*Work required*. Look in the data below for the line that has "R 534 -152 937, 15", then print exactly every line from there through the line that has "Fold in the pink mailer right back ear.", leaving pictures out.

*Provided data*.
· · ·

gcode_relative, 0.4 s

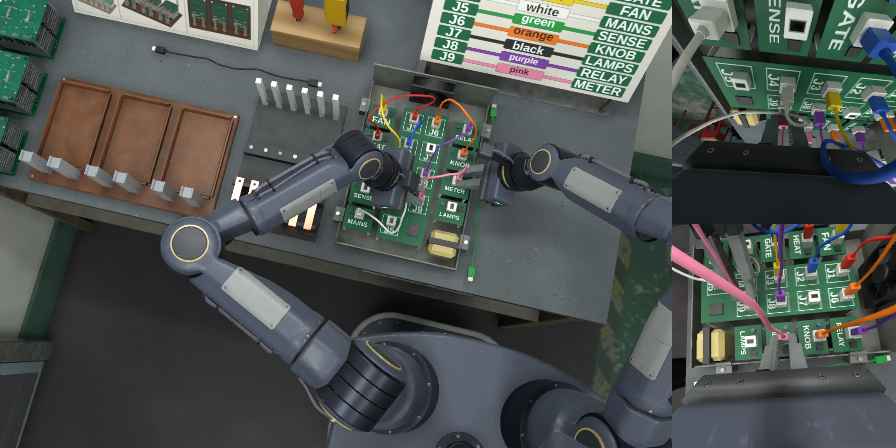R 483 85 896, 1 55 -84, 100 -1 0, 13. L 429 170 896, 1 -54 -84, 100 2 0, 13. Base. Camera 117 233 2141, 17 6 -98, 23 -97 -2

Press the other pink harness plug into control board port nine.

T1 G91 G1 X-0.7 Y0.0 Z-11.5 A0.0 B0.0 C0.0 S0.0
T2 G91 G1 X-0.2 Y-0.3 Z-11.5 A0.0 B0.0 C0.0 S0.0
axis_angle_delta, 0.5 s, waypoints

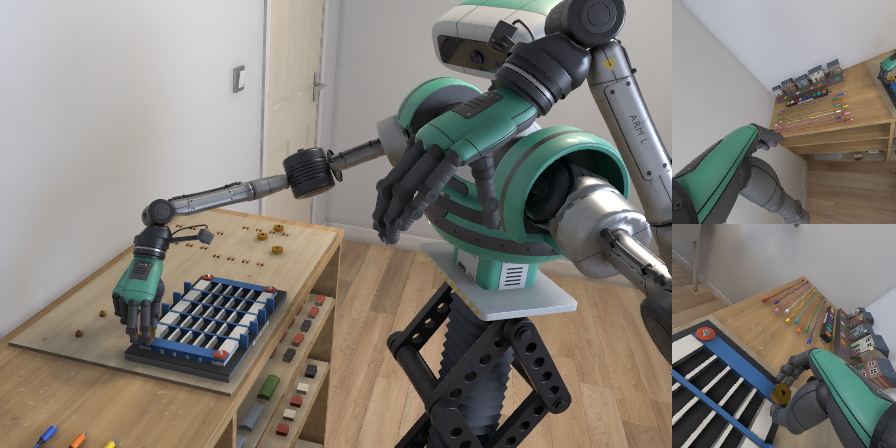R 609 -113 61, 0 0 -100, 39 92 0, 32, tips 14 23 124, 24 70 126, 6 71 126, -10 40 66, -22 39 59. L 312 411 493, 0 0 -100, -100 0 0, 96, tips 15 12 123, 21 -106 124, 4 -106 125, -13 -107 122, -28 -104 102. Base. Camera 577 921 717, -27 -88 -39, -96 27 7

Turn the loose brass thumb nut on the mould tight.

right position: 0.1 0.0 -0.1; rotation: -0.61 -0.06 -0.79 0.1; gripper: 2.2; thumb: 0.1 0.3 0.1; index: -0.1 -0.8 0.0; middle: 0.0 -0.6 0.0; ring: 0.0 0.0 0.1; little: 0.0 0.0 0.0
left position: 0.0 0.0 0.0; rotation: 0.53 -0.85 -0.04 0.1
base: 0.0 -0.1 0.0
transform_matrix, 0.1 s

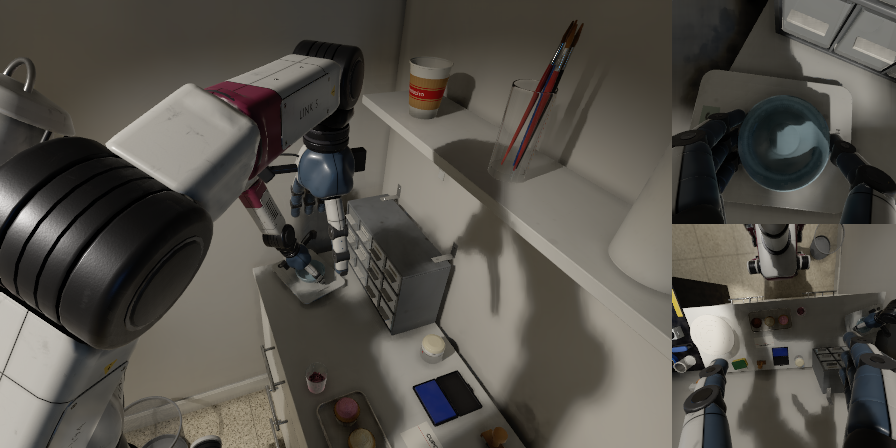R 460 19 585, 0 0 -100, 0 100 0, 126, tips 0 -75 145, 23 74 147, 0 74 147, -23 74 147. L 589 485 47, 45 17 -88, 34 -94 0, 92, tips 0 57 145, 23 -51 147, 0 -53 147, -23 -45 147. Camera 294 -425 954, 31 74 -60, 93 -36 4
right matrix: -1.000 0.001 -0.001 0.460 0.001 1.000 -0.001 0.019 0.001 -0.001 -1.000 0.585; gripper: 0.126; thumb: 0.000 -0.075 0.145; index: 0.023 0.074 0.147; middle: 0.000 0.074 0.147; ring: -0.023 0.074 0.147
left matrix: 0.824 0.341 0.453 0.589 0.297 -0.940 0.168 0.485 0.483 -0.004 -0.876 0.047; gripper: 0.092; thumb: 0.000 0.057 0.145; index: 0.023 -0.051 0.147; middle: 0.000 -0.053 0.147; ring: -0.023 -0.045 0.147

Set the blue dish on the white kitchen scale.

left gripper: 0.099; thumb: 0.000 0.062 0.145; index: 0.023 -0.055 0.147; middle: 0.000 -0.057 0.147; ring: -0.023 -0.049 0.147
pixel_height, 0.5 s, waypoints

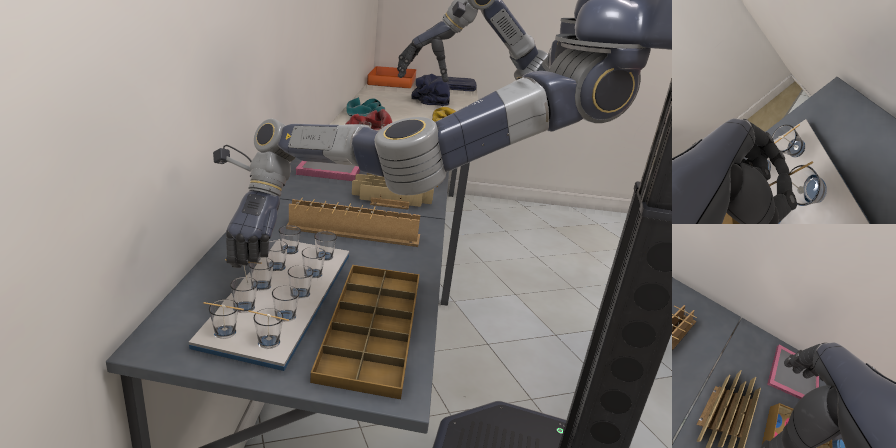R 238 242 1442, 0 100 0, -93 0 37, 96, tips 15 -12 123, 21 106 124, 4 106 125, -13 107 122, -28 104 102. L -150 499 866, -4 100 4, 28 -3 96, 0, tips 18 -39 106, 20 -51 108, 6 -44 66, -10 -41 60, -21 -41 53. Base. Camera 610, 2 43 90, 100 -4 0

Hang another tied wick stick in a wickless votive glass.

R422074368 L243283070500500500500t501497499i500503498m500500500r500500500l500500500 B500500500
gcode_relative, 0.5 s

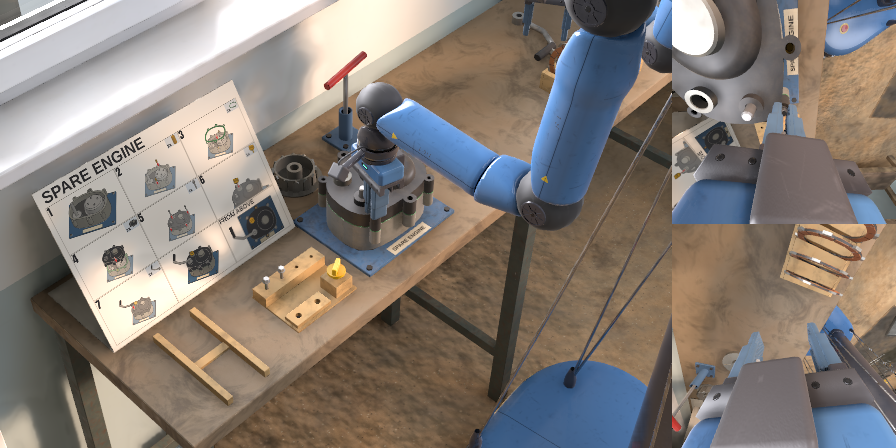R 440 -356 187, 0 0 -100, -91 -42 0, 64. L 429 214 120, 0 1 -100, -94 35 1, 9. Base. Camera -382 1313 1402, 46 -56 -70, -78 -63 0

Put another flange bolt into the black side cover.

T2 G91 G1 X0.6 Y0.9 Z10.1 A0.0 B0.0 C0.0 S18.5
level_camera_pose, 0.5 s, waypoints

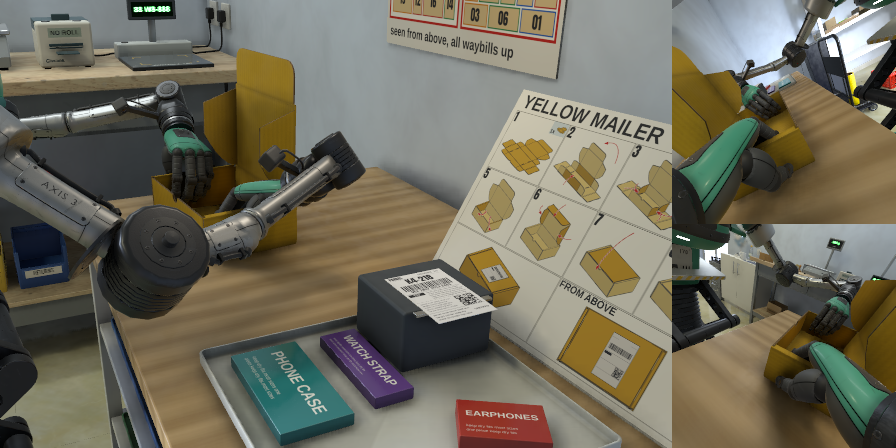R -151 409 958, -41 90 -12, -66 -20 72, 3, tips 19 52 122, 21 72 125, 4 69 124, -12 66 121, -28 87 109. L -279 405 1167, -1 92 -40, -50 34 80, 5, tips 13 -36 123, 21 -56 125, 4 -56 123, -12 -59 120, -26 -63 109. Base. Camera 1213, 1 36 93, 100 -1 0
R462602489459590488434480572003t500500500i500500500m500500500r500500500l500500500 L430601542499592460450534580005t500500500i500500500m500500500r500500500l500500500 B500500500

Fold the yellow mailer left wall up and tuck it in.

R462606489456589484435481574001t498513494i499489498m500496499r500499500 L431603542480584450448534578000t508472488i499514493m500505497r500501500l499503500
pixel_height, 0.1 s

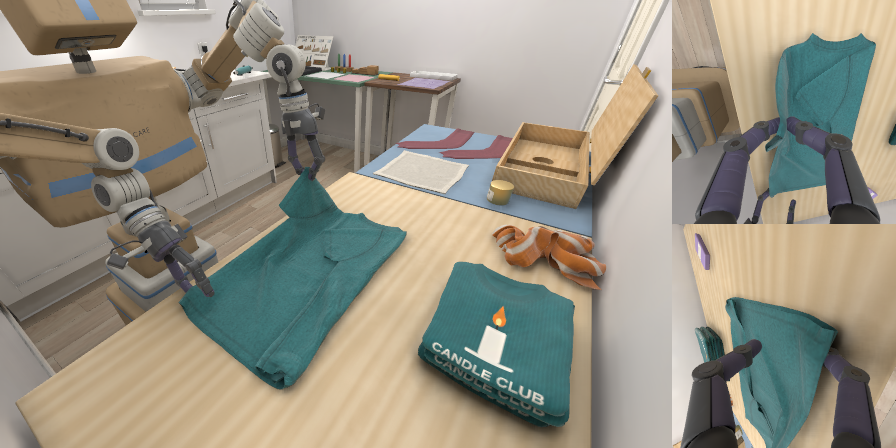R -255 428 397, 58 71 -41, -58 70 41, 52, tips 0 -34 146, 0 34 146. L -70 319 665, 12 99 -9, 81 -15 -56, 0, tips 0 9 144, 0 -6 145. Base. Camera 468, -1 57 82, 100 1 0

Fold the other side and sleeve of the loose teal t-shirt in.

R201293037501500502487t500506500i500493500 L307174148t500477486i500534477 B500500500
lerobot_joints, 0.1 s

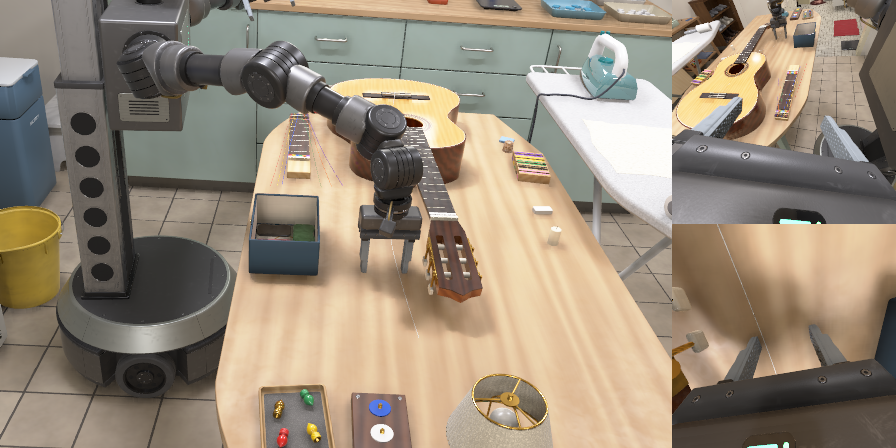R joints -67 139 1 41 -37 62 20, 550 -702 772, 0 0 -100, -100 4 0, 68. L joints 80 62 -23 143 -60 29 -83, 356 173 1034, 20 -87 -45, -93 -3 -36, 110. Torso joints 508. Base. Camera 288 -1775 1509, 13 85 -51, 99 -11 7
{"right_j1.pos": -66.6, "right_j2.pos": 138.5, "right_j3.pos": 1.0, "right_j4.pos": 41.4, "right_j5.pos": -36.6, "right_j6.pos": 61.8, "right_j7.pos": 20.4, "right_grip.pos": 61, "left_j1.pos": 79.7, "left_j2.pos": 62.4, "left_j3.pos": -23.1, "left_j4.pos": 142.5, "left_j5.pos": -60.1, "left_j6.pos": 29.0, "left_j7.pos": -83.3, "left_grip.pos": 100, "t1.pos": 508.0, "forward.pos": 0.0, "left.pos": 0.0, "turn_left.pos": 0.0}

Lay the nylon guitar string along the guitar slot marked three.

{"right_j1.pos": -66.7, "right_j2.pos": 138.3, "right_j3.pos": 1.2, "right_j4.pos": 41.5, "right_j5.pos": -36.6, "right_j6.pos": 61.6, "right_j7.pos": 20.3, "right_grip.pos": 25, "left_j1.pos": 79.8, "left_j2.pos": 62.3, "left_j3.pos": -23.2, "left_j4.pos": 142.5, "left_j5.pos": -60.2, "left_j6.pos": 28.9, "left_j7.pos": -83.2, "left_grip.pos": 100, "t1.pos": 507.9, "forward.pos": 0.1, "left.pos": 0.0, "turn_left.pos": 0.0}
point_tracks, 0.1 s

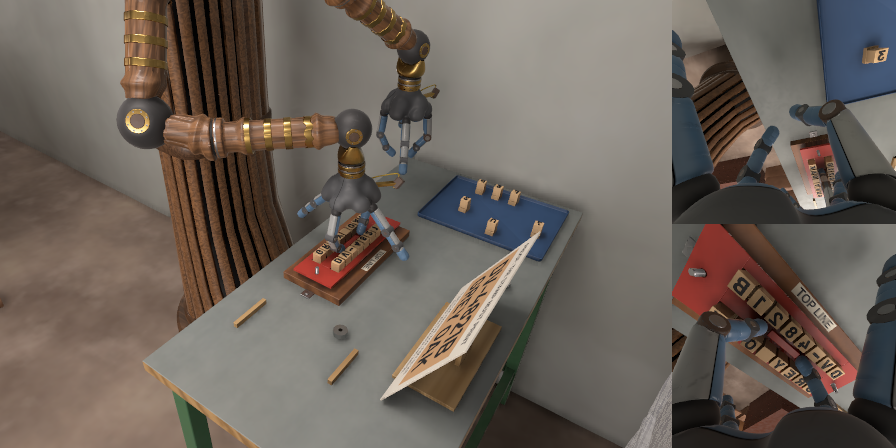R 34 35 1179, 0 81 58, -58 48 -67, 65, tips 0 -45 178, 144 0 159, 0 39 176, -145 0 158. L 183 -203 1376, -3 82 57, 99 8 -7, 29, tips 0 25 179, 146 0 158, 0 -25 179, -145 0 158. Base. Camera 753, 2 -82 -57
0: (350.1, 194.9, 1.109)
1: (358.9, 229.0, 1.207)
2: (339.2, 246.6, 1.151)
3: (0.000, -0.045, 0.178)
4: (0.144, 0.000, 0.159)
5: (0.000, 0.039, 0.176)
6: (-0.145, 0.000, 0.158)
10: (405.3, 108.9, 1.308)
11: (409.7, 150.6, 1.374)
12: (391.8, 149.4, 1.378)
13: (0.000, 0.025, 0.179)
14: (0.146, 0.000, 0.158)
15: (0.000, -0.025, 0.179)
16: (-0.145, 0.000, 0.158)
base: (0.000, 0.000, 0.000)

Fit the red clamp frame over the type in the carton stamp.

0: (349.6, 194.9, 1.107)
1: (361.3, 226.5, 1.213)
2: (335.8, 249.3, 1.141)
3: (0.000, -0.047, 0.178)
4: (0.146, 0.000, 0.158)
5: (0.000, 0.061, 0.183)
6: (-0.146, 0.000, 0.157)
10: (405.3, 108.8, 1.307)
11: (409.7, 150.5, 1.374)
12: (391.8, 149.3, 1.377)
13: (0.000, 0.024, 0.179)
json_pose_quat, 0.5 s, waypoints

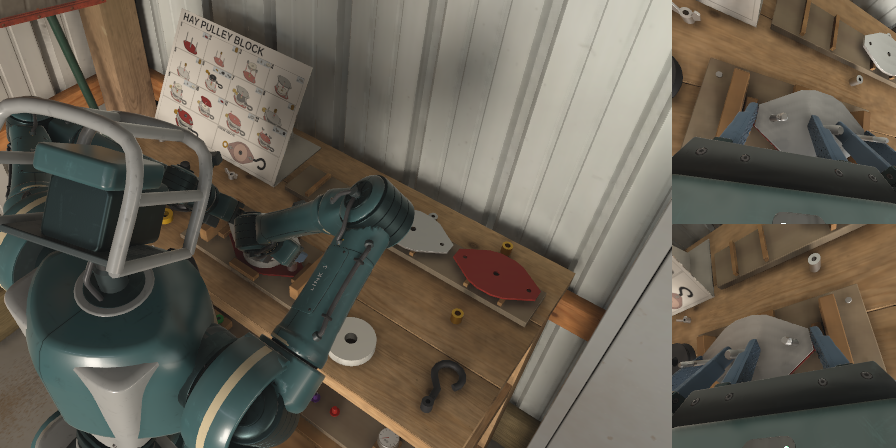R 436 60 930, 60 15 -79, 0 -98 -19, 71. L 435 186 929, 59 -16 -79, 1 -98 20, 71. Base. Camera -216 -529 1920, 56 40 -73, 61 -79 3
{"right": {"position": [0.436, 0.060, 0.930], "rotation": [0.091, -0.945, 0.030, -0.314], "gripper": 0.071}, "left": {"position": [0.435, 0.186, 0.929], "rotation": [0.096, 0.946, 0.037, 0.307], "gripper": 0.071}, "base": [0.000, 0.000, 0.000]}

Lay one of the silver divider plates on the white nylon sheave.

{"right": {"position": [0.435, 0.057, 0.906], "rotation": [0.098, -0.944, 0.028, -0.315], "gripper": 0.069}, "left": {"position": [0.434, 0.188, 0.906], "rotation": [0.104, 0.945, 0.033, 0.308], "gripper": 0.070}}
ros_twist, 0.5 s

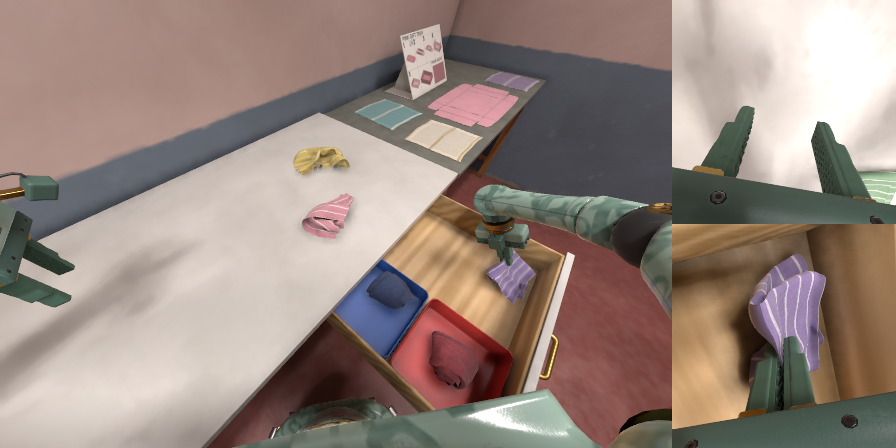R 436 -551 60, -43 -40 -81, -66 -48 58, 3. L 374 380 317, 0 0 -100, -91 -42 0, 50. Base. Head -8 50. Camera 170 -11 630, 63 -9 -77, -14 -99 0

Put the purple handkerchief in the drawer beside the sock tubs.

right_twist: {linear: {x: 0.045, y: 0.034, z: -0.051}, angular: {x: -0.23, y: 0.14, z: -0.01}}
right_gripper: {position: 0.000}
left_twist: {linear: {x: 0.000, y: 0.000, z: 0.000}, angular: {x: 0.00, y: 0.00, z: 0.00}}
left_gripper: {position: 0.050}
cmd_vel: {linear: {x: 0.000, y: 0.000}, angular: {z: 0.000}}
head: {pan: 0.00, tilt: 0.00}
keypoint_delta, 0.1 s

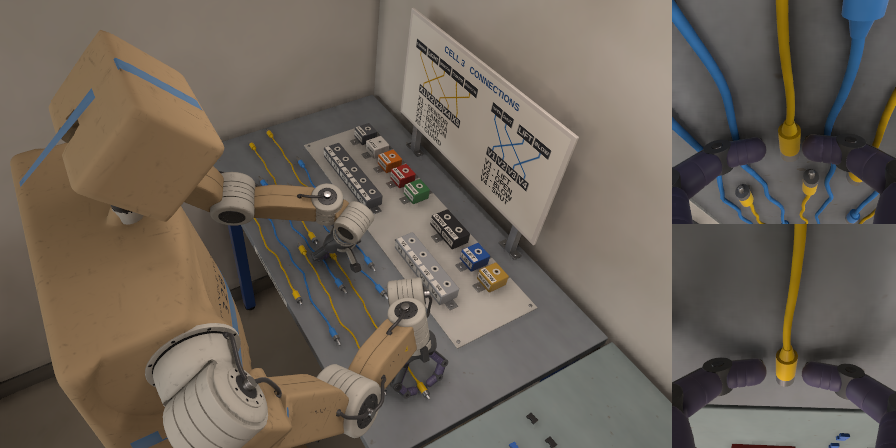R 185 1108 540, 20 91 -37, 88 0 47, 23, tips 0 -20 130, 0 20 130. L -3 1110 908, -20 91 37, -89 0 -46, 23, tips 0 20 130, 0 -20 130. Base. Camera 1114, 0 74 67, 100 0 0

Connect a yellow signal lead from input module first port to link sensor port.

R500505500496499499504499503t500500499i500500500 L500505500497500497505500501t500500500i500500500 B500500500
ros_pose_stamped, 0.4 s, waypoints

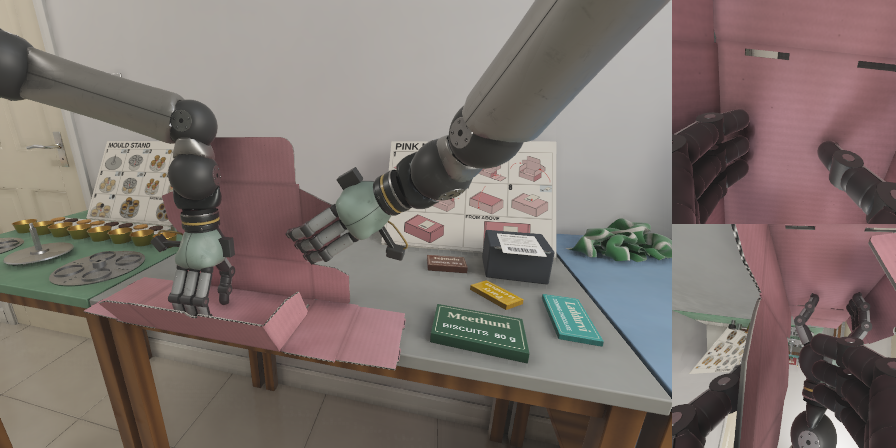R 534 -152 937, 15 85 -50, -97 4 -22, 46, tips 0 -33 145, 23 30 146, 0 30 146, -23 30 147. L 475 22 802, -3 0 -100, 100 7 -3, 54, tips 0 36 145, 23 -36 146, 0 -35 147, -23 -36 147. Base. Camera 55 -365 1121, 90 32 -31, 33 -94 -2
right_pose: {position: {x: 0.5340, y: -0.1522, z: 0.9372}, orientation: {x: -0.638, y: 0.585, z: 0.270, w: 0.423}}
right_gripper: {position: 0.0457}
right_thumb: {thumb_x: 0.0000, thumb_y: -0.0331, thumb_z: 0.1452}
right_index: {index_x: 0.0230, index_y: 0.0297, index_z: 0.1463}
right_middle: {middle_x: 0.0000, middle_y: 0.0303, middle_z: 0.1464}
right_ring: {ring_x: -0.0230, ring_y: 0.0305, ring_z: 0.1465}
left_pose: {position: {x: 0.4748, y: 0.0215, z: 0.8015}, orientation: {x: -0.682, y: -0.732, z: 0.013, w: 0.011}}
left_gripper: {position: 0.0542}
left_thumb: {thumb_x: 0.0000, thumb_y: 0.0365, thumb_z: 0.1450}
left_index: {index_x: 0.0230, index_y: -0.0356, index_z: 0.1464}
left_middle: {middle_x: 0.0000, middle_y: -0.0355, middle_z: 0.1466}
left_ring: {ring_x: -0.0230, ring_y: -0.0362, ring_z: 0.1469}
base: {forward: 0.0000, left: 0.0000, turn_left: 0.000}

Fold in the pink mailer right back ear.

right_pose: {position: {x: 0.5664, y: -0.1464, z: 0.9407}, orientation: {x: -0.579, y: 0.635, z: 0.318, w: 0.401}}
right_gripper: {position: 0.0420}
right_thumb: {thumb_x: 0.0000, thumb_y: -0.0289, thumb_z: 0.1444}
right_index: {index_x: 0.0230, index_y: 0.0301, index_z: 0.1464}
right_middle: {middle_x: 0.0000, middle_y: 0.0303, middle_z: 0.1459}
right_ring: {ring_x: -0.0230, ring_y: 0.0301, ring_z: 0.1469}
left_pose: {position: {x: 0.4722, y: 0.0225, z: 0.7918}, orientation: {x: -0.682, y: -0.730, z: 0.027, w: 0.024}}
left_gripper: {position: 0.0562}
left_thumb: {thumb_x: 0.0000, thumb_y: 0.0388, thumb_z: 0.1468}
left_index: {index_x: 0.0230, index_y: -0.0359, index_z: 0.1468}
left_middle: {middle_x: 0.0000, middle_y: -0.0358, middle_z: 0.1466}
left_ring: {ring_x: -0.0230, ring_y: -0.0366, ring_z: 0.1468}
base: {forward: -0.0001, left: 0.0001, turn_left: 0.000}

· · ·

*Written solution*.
R 534 -152 937, 15 85 -50, -97 4 -22, 46, tips 0 -33 145, 23 30 146, 0 30 146, -23 30 147. L 475 22 802, -3 0 -100, 100 7 -3, 54, tips 0 36 145, 23 -36 146, 0 -35 147, -23 -36 147. Base. Camera 55 -365 1121, 90 32 -31, 33 -94 -2
right_pose: {position: {x: 0.5340, y: -0.1522, z: 0.9372}, orientation: {x: -0.638, y: 0.585, z: 0.270, w: 0.423}}
right_gripper: {position: 0.0457}
right_thumb: {thumb_x: 0.0000, thumb_y: -0.0331, thumb_z: 0.1452}
right_index: {index_x: 0.0230, index_y: 0.0297, index_z: 0.1463}
right_middle: {middle_x: 0.0000, middle_y: 0.0303, middle_z: 0.1464}
right_ring: {ring_x: -0.0230, ring_y: 0.0305, ring_z: 0.1465}
left_pose: {position: {x: 0.4748, y: 0.0215, z: 0.8015}, orientation: {x: -0.682, y: -0.732, z: 0.013, w: 0.011}}
left_gripper: {position: 0.0542}
left_thumb: {thumb_x: 0.0000, thumb_y: 0.0365, thumb_z: 0.1450}
left_index: {index_x: 0.0230, index_y: -0.0356, index_z: 0.1464}
left_middle: {middle_x: 0.0000, middle_y: -0.0355, middle_z: 0.1466}
left_ring: {ring_x: -0.0230, ring_y: -0.0362, ring_z: 0.1469}
base: {forward: 0.0000, left: 0.0000, turn_left: 0.000}

Fold in the pink mailer right back ear.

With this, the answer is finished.